Reputation: 85
I wish convert some dates in Norwegian to actual dates in R. I'm using readr
, and it kind of works - but I stumbled upon an issue which really annoys me, and I don't really know how to get around it.
Here is an illustration of my problem:
> parse_date(c("29. mai 2017", "29. sep 2017"), format = "%d. %b %Y", locale = locale("nn"))
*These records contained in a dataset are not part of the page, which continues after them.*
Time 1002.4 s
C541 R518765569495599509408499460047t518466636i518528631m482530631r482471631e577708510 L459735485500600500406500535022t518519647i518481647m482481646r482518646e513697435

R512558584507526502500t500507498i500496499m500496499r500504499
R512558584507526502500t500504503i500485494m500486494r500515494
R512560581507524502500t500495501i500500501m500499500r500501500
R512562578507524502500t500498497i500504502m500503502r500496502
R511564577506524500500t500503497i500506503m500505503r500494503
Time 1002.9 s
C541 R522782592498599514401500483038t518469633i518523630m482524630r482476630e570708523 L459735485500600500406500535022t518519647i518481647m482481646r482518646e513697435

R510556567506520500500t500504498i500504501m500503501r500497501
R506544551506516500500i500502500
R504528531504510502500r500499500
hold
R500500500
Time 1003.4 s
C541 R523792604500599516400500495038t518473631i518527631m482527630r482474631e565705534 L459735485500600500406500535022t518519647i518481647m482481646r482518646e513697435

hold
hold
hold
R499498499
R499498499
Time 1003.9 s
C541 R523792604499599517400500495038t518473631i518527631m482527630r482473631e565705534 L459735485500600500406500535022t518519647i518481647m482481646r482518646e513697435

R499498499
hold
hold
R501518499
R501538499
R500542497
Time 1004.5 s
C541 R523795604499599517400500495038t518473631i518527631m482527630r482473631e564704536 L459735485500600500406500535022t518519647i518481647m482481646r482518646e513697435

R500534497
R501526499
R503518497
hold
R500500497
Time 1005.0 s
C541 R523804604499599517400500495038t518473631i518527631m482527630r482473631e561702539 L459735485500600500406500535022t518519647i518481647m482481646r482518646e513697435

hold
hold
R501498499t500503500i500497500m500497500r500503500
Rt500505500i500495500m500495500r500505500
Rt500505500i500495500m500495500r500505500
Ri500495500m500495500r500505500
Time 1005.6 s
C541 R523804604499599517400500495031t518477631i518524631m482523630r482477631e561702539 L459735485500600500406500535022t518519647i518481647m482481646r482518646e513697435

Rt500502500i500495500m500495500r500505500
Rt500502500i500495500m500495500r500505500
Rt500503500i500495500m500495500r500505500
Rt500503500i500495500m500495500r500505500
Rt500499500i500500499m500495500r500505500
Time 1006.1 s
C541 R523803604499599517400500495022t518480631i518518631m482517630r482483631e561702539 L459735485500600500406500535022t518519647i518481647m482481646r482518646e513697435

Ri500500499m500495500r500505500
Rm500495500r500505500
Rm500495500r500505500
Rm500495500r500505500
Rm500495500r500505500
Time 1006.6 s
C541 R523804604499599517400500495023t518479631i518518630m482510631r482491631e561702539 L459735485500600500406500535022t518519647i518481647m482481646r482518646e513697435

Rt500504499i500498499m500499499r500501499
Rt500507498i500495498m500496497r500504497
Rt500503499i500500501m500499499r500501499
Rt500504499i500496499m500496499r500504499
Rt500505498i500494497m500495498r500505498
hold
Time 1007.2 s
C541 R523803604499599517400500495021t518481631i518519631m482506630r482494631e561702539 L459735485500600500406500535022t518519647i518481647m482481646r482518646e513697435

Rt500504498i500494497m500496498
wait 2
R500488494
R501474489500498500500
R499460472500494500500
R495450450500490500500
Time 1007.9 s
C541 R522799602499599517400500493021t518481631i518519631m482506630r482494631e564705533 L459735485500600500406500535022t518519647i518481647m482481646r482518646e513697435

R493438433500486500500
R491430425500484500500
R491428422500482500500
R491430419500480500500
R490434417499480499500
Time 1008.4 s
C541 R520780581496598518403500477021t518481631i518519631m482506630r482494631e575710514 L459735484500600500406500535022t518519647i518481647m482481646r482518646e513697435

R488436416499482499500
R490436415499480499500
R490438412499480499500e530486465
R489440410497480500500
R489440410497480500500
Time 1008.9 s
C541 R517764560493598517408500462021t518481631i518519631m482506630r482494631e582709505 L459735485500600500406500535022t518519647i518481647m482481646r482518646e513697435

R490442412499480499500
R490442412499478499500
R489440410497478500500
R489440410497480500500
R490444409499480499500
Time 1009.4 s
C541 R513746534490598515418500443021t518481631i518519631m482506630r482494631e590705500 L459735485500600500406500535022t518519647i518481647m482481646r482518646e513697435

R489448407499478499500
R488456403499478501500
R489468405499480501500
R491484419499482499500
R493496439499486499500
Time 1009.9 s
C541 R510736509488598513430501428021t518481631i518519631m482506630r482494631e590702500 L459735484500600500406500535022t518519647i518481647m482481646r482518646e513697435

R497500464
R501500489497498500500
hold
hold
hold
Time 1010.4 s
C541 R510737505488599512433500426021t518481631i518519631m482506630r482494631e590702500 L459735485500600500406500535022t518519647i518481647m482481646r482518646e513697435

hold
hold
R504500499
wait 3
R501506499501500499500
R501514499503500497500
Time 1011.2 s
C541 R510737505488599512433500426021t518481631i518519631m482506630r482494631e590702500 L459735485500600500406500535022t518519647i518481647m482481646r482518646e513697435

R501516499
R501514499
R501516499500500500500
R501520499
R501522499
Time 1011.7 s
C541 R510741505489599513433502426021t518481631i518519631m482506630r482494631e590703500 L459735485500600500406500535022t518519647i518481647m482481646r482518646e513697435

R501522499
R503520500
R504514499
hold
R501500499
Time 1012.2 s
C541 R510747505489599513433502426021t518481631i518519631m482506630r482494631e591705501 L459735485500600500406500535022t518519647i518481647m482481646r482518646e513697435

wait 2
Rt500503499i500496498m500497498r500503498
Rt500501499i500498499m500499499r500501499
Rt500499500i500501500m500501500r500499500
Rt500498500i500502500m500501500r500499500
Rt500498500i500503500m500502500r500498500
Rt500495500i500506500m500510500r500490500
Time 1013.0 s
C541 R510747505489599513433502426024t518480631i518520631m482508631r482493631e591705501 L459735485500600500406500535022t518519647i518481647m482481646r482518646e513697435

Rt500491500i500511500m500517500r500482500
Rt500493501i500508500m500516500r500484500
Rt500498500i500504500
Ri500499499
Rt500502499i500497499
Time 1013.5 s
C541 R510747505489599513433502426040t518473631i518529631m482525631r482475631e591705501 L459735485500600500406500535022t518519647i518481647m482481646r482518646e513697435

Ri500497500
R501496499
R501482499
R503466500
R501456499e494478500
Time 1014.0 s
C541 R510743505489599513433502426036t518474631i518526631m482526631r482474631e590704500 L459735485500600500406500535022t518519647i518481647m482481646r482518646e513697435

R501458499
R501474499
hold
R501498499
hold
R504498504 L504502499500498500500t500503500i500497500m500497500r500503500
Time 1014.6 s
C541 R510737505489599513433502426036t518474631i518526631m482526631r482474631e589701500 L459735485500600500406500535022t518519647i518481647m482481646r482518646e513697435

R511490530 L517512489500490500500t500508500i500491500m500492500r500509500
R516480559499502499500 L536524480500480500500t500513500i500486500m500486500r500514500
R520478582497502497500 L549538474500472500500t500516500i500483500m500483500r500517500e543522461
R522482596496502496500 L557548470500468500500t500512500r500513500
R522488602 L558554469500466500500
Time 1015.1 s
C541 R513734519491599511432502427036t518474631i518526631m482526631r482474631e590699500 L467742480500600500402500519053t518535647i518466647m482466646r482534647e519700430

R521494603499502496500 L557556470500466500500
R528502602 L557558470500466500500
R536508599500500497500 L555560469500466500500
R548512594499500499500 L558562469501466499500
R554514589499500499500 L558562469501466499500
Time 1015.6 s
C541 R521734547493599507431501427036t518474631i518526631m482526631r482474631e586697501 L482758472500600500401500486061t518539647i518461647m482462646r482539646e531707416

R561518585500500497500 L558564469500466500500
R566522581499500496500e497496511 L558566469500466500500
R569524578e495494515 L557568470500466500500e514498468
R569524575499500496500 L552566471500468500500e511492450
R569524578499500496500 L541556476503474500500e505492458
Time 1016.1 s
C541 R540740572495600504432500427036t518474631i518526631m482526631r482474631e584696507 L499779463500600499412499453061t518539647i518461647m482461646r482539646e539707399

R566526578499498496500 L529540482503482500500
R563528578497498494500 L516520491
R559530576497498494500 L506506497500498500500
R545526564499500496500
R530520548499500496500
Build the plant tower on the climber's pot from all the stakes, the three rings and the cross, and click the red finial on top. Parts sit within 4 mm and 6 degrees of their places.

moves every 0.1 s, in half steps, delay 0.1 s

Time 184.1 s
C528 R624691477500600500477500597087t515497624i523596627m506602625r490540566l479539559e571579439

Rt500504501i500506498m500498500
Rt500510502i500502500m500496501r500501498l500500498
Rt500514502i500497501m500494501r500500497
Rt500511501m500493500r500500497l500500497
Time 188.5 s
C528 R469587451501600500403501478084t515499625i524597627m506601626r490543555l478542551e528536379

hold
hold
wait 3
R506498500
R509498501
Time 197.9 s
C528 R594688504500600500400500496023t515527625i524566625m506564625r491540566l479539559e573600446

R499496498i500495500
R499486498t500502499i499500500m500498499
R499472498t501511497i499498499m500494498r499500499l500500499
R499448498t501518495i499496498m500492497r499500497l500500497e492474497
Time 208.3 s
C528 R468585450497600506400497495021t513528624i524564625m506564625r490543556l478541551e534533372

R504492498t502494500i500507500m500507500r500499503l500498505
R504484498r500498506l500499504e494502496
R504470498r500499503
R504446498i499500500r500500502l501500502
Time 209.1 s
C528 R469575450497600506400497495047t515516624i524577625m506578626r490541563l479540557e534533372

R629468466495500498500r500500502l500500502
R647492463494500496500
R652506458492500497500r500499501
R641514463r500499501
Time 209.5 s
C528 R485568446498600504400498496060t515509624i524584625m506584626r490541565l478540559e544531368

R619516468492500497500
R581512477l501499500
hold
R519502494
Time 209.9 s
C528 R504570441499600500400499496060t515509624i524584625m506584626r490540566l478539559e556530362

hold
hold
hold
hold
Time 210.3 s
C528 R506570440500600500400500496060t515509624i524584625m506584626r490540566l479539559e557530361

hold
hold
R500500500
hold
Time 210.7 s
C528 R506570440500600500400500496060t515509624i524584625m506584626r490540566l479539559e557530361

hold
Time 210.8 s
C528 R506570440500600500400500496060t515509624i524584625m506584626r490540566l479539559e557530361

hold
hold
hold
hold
Warning: 1 parsing failure.
row # A tibble: 1 x 4 col row col expected actual expected <int> <int> <chr> <chr> actual 1 2 NA date like %d. %b %Y 29. sep 2017
[1] "2017-05-29" NA
So it catches the date in May but not the one in September. It turns out that this is because the abbreviation for September in Norwegian needs a "." (sep.
instead of sep
), whereas the May abbreviations does not (probably because it's actually not an abbreviation ;-)):
locale("nb")
<locale>
Numbers: 123,456.78
Formats: %AD / %AT
Timezone: UTC
Encoding: UTF-8
<date_names>
Days: søndag (søn.), mandag (man.), tirsdag (tir.), onsdag (ons.), torsdag(tor.), fredag (fre.), lørdag (lør.)
Months: januar (jan.), februar (feb.), mars (mar.), april (apr.), mai (mai), juni (jun.), juli (jul.), august (aug.), september (sep.), oktober (okt.), november (nov.), desember (des.)
AM/PM: a.m./p.m.
However it seems inconsistent that it will not require the same number of charterers for all months. I also noticed that these annoying "." are not a part of the abbreviations in English:
> locale("en")
<locale>
Numbers: 123,456.78
Formats: %AD / %AT
Timezone: UTC
Encoding: UTF-8
<date_names>
Days: Sunday (Sun), Monday (Mon), Tuesday (Tue), Wednesday (Wed), Thursday (Thu), Friday (Fri), Saturday (Sat)
Months: January (Jan), February (Feb), March (Mar), April (Apr), May (May), June (Jun), July (Jul), August (Aug),
September (Sep), October (Oct), November (Nov), December (Dec)
AM/PM: AM/PM
It really is terrible inconvenient also because I believe it is somewhat rare to actually include the "." at all when registration dates with abbreviations (but that is really just based on personal preferences and experience). Any input is much appreciated.
Upvotes: 4
Views: 263
Reputation: 85
A solution similar to and inspired @Andrew Gustar is creating your own date_names object:
loc <- locale("nb")
myNo <- date_names(mon = loc$date_names$mon,
mon_ab = substr(loc$date_names$mon_ab, 1, 3),
day = loc$date_names$day,
day_ab = substr(loc$date_names$day, 1, 3))
parse_date(c("29. mai 2017", "29. sep 2017"), format = "%d. %b %Y", locale = locale(date_names = myNo))
[1] "2017-05-29" "2017-09-29"
Upvotes: 0
Reputation: 18435
You can edit the locale manually like this...
loc <- locale("nb")
loc$date_names$mon_ab <- substr(loc$date_names$mon_ab, 1, 3) #just take first 3 characters
parse_date(c("29. mai 2017", "29. sep 2017"), format = "%d. %b %Y", locale = loc)
[1] "2017-05-29" "2017-09-29"
Upvotes: 1